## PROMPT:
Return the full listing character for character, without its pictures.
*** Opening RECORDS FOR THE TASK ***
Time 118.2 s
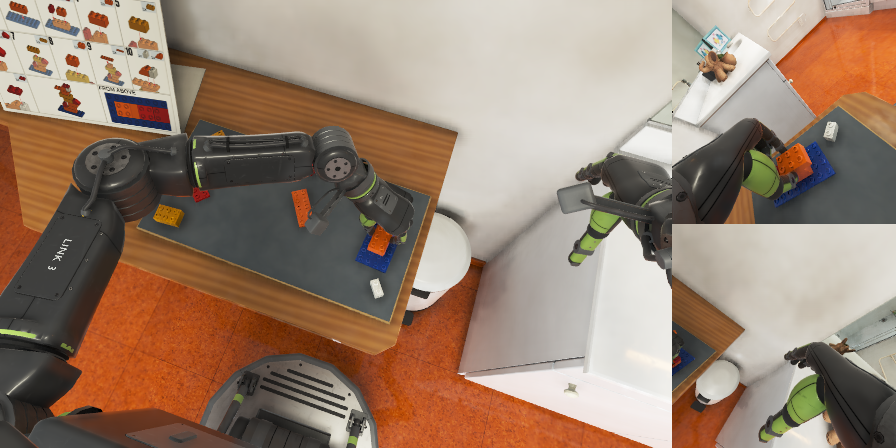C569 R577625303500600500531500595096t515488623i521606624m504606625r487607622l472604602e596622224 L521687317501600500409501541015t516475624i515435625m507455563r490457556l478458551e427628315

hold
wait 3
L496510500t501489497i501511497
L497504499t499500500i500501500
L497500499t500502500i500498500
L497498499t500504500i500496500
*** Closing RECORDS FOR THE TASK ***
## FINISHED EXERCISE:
Time 118.2 s
C569 R577625303500600500531500595096t515488623i521606624m504606625r487607622l472604602e596622224 L521687317501600500409501541015t516475624i515435625m507455563r490457556l478458551e427628315

hold
wait 3
L496510500t501489497i501511497
L497504499t499500500i500501500
L497500499t500502500i500498500
L497498499t500504500i500496500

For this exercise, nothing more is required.